But, how do you remember the details about each member of a growing customer base? Particularly with collaborative relationships, the chances are good that you need to deal with many people for each customer. The secret lies with  Customer Relationship Management.

The Magic of Customer Relationship Management (CRM)

CRM can be as simple as a contact list that contains notes about each customer. Or, it can be an elaborate software system. In this case, you most likely want an easy-to-use system that ties into your contact list and offers some or all of the following features:

  • Provides well-organized space for recording a variety of data and sharing it in real time
  • Allows you to keep track of important interactions and reminds you of scheduled activities
  • Has security features that keeps customer information safe while allowing you to share information with everyone in your company, share with some employees only or keep information completely private
  • Works on a variety of devices, in the office or remotely
  • Operates in the Cloud or on your computer network so that all entries are available to everyone in your company on a real-time basis.

Just search for CRM online to find lots of information, including reviews.

Once you set up your CRM, make it a habit to review customer listings before making contact. Your customers will be impressed by how much you remember about them. Even better, they will see you as a friend.

Friends Buy From Friends

When friends offer products or services that you need, don’t you try to give them your business whenever possible? This is the power of personal relationships, and it requires a bit of effort.
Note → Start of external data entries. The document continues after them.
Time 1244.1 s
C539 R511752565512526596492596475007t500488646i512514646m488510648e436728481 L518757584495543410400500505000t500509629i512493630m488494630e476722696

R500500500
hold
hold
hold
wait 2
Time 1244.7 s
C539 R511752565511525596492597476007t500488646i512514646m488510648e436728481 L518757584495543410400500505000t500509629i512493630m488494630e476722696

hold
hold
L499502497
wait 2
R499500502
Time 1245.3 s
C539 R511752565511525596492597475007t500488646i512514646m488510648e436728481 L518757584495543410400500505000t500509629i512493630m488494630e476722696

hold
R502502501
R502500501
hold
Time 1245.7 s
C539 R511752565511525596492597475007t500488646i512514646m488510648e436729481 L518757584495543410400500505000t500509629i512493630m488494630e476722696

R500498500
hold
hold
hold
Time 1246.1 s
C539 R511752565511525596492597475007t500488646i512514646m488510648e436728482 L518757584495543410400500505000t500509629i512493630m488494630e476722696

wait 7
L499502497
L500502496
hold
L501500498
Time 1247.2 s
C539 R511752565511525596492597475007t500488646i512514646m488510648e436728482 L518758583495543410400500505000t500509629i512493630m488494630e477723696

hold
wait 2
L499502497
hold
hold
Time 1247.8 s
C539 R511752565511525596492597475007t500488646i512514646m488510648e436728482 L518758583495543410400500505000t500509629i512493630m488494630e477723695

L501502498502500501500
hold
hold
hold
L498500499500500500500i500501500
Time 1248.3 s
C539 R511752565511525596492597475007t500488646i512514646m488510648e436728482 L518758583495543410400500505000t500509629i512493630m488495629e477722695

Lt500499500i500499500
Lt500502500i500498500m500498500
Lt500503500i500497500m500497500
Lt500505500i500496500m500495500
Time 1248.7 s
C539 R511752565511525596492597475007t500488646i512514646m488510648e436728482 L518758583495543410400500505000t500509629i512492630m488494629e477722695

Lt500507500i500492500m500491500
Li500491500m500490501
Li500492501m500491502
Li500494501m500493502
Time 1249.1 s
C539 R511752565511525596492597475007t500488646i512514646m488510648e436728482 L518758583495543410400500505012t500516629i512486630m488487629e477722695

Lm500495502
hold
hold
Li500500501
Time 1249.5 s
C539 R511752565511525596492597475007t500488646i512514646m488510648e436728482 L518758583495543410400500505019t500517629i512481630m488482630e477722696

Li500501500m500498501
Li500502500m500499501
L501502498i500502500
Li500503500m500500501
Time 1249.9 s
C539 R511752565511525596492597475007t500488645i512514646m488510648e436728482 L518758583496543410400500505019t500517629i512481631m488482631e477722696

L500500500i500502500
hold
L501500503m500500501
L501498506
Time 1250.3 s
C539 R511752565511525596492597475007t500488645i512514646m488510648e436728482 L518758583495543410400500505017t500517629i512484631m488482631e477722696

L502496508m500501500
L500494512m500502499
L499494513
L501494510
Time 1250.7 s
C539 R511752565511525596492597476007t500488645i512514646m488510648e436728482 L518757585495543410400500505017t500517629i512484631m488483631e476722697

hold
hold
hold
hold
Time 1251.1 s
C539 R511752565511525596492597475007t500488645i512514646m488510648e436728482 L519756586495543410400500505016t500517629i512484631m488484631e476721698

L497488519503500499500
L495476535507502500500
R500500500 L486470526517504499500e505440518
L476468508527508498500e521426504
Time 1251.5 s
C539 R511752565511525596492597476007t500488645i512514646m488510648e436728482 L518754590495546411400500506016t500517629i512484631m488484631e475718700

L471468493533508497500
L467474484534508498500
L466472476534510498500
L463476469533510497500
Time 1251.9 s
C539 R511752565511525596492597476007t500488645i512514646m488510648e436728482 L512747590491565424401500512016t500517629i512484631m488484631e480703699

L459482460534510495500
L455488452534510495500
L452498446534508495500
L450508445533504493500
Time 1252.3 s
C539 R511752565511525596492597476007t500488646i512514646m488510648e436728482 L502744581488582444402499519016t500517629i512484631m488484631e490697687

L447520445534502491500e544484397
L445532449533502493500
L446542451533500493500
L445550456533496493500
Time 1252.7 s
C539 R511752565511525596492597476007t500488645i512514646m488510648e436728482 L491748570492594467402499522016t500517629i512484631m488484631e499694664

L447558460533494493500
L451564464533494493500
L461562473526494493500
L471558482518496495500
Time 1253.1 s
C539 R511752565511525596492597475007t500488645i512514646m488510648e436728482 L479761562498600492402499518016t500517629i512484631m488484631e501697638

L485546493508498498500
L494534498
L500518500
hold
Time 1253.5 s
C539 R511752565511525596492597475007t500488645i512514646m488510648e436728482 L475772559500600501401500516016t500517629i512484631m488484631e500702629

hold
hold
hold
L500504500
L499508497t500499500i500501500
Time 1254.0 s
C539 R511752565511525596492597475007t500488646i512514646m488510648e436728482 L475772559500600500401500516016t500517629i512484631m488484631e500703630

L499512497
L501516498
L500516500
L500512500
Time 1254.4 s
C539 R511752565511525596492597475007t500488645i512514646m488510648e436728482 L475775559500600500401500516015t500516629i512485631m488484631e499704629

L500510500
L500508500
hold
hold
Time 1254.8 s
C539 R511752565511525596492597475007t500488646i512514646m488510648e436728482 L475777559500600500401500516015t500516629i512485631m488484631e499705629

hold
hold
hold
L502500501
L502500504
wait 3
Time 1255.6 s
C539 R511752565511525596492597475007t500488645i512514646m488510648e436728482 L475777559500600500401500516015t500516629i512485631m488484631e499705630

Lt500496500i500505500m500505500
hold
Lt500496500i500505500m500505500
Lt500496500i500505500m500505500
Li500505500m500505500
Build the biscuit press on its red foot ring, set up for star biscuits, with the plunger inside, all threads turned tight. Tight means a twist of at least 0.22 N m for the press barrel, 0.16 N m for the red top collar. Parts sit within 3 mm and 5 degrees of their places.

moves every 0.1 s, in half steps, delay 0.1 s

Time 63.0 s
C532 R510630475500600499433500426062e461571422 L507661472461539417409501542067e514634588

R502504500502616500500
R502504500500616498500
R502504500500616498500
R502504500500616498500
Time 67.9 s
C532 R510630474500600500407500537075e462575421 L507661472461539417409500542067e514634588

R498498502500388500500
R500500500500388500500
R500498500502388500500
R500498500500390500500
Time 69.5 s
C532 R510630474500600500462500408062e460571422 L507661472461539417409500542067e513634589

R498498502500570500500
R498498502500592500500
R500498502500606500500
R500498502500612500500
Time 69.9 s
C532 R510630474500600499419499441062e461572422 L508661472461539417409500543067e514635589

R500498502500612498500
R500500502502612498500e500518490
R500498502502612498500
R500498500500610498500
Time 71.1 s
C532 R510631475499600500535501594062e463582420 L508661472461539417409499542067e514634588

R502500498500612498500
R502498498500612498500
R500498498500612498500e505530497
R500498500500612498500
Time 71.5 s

From a practical standpoint, it costs five times as much to acquire new customers as it costs to retain them, so you want to do everything possible to keep them happy. But, there’s a psychological benefit as well. Good working relationships make every day more enjoyable for everyone, including you and your team.

By all means, make good use of Facebook and other social media to engage with your customers. And, while there are notable benefits to these types of friendships, they don’t generally make customers feel like VIPs. When you extend the traditional hand of friendship to customers, they know the difference — and reward you with loyalty.